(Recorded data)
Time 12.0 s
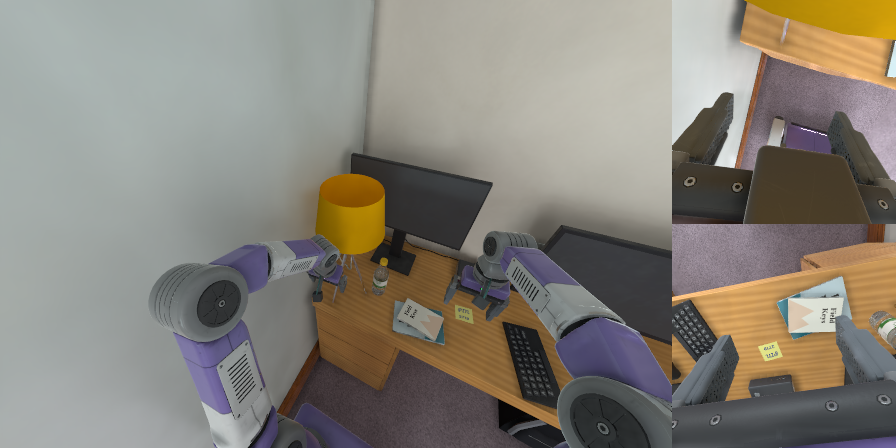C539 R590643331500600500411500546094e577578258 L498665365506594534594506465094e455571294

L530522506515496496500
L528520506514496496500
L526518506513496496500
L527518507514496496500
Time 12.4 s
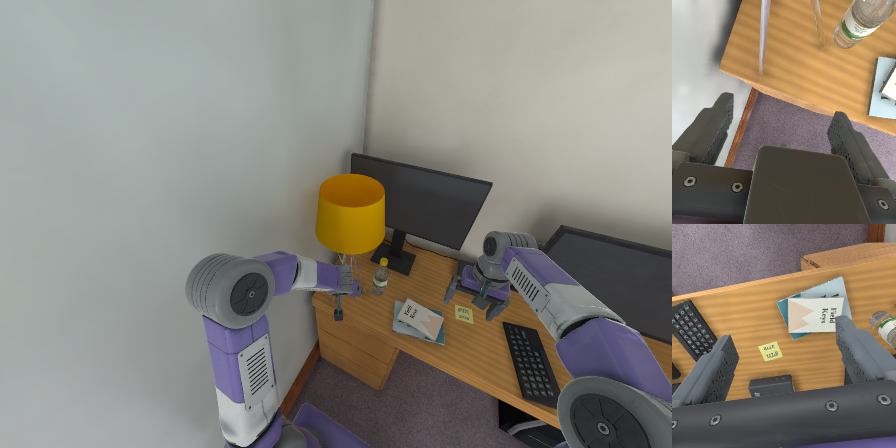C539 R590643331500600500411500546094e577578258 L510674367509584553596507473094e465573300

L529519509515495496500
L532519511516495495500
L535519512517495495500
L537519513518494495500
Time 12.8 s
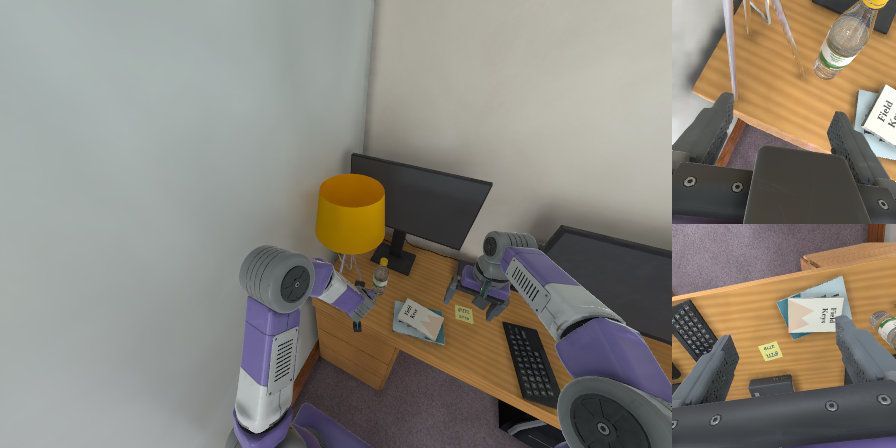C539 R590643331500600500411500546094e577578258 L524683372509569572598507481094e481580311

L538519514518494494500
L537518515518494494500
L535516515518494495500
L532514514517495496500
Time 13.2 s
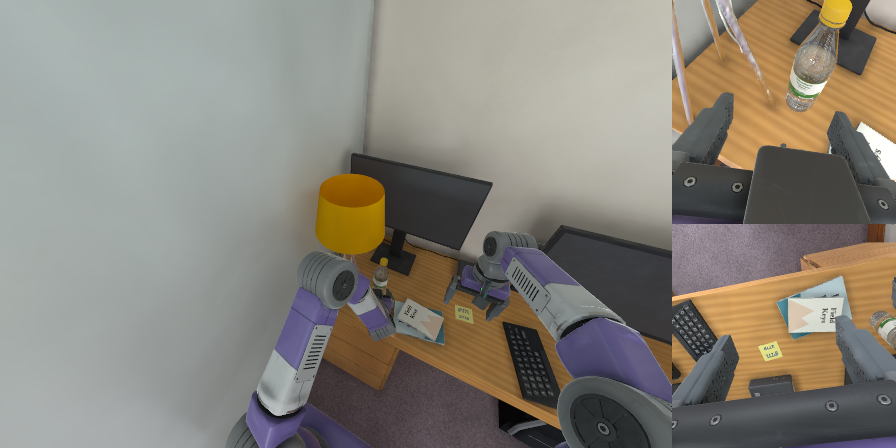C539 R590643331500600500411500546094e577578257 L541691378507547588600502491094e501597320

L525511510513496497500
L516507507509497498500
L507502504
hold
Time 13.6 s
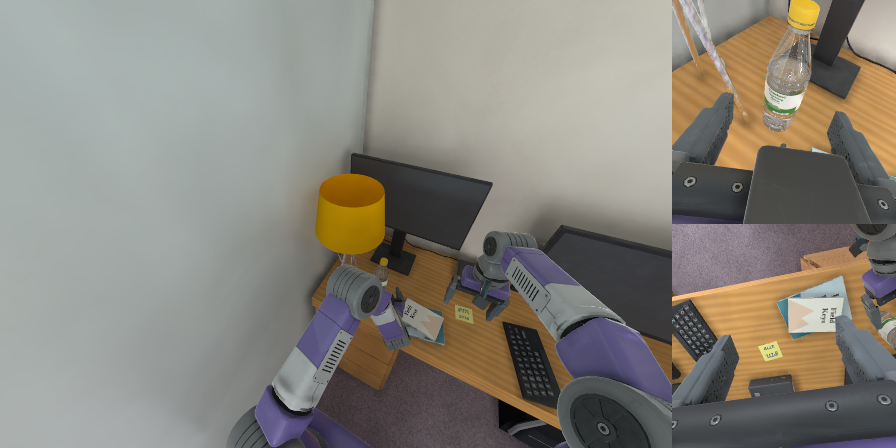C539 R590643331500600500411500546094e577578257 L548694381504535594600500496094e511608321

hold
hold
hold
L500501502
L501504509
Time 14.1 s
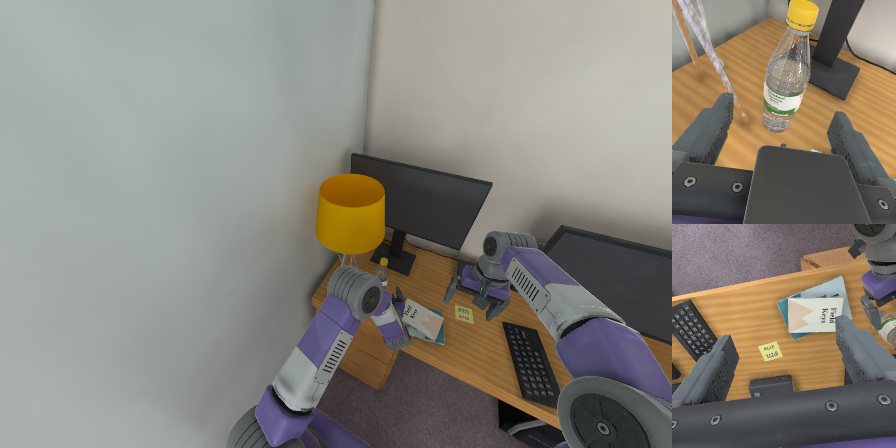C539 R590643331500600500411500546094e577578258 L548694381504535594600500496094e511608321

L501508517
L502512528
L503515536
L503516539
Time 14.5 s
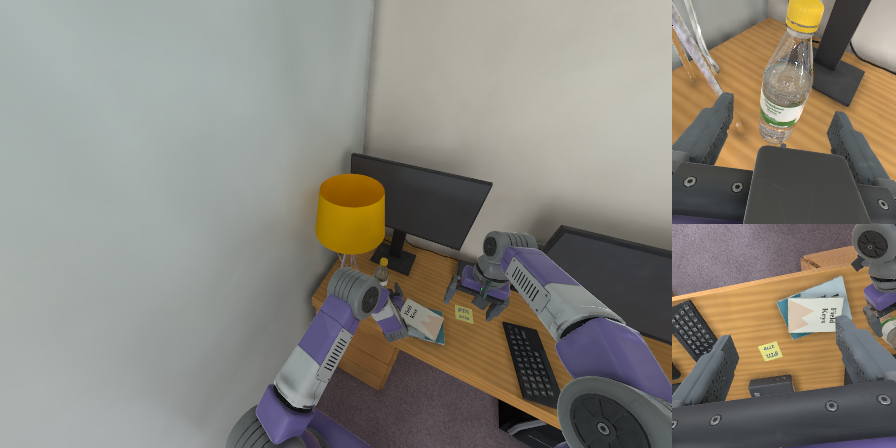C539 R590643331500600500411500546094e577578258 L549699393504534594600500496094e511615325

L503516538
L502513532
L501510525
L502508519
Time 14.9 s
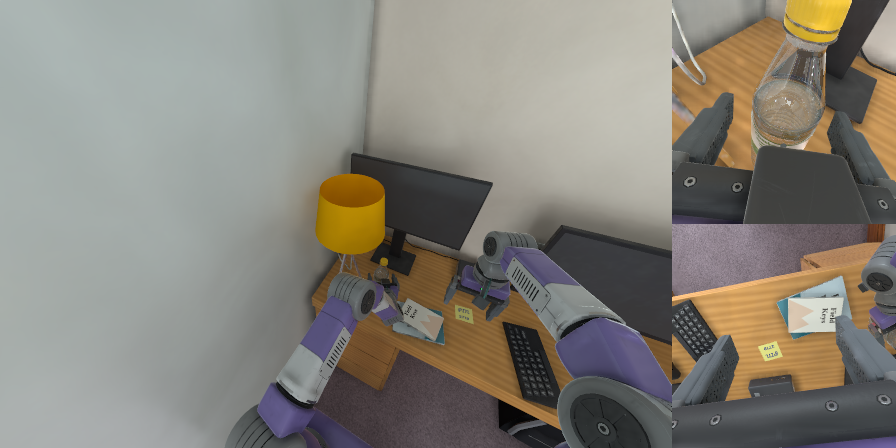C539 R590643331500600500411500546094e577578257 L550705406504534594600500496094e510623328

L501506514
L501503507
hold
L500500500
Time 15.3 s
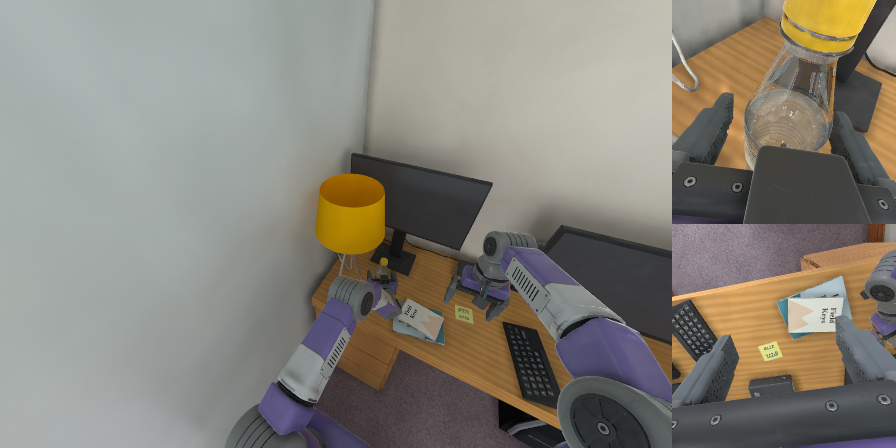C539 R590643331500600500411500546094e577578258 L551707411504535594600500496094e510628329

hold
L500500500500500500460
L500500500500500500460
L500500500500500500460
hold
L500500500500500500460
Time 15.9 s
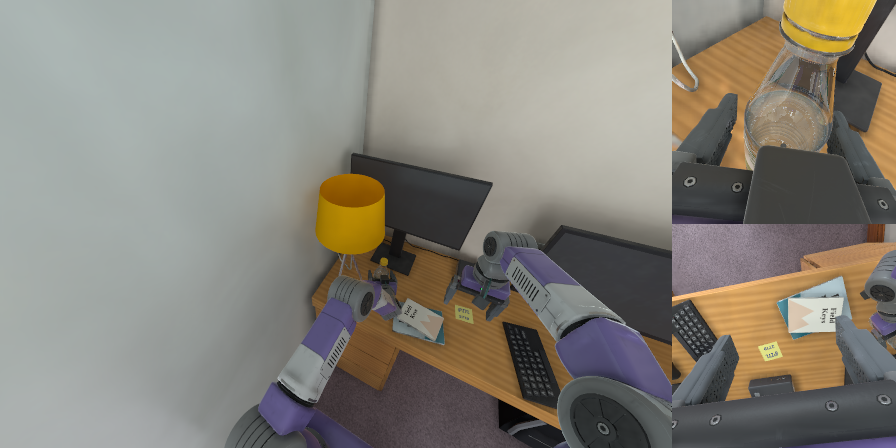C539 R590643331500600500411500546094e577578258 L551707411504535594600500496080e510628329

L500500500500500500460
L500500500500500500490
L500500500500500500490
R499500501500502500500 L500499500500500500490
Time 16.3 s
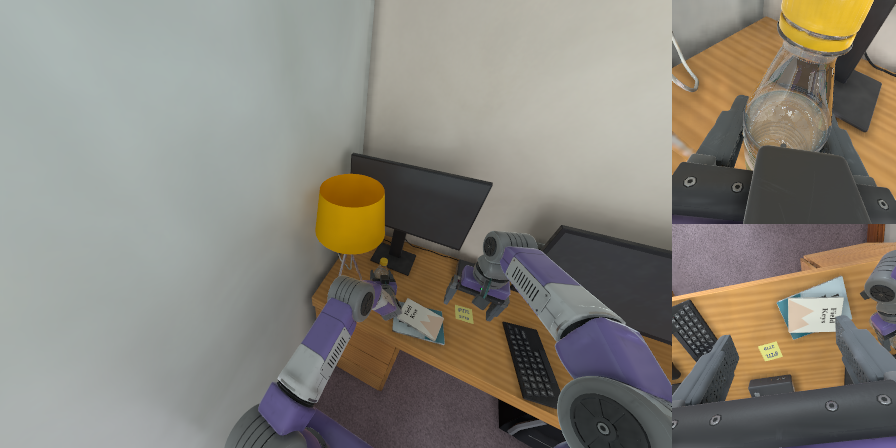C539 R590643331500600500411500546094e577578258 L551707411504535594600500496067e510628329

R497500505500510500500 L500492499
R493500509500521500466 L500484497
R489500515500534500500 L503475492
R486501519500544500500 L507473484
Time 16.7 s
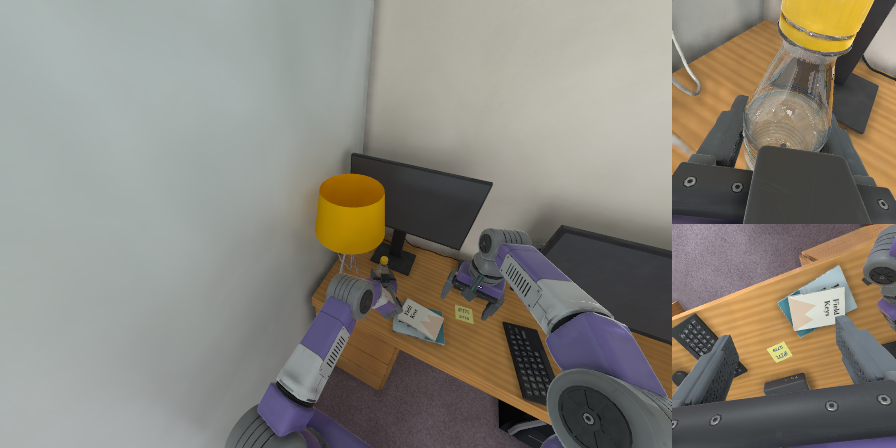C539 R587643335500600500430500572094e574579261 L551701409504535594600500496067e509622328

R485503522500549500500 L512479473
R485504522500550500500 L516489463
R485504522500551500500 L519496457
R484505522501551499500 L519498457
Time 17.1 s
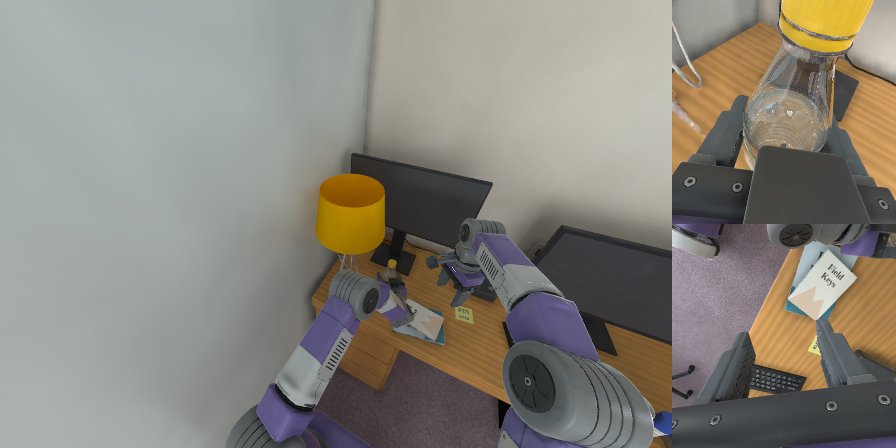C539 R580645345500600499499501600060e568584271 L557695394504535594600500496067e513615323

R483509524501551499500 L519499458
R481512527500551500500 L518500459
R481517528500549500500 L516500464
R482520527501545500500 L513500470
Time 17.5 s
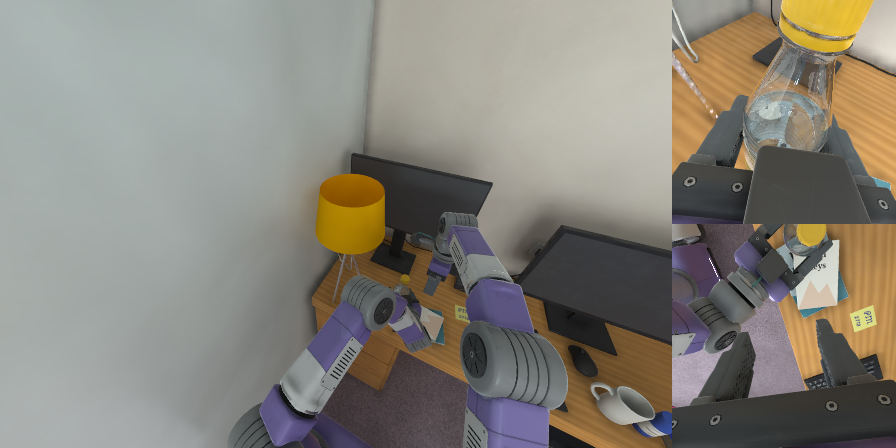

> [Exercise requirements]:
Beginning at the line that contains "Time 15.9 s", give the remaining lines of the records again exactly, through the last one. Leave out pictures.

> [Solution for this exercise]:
Time 15.9 s
C539 R590643331500600500411500546094e577578258 L551707411504535594600500496080e510628329

L500500500500500500460
L500500500500500500490
L500500500500500500490
R499500501500502500500 L500499500500500500490
Time 16.3 s
C539 R590643331500600500411500546094e577578258 L551707411504535594600500496067e510628329

R497500505500510500500 L500492499
R493500509500521500466 L500484497
R489500515500534500500 L503475492
R486501519500544500500 L507473484
Time 16.7 s
C539 R587643335500600500430500572094e574579261 L551701409504535594600500496067e509622328

R485503522500549500500 L512479473
R485504522500550500500 L516489463
R485504522500551500500 L519496457
R484505522501551499500 L519498457
Time 17.1 s
C539 R580645345500600499499501600060e568584271 L557695394504535594600500496067e513615323

R483509524501551499500 L519499458
R481512527500551500500 L518500459
R481517528500549500500 L516500464
R482520527501545500500 L513500470
Time 17.5 s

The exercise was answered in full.